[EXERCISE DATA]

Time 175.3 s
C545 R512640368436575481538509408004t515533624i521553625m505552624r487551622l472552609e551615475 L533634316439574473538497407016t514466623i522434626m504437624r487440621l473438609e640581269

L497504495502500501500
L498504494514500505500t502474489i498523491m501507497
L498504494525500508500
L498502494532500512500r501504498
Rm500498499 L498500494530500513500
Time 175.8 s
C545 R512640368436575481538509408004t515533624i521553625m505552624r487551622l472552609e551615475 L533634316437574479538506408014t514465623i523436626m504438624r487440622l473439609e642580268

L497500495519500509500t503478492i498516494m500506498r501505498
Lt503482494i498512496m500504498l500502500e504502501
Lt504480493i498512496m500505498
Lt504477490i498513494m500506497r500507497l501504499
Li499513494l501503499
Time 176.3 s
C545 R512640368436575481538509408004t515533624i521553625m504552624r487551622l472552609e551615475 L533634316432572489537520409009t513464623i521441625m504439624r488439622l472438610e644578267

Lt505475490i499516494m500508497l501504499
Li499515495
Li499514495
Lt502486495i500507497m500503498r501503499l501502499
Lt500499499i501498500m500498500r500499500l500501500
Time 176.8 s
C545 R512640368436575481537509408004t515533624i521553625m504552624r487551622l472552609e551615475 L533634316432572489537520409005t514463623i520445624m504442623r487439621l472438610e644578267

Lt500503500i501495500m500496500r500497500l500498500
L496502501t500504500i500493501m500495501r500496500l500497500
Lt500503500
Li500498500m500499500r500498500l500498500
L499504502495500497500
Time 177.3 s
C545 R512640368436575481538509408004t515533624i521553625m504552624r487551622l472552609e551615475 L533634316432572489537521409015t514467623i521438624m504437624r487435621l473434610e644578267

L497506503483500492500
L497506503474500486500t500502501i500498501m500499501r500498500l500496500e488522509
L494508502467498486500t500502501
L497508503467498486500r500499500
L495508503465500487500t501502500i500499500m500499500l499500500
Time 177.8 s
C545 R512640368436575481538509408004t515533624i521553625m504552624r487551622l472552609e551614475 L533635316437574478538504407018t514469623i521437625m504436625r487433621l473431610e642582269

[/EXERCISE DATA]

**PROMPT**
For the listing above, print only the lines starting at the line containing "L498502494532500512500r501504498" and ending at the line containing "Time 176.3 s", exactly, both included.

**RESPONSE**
L498502494532500512500r501504498
Rm500498499 L498500494530500513500
Time 175.8 s
C545 R512640368436575481538509408004t515533624i521553625m505552624r487551622l472552609e551615475 L533634316437574479538506408014t514465623i523436626m504438624r487440622l473439609e642580268

L497500495519500509500t503478492i498516494m500506498r501505498
Lt503482494i498512496m500504498l500502500e504502501
Lt504480493i498512496m500505498
Lt504477490i498513494m500506497r500507497l501504499
Li499513494l501503499
Time 176.3 s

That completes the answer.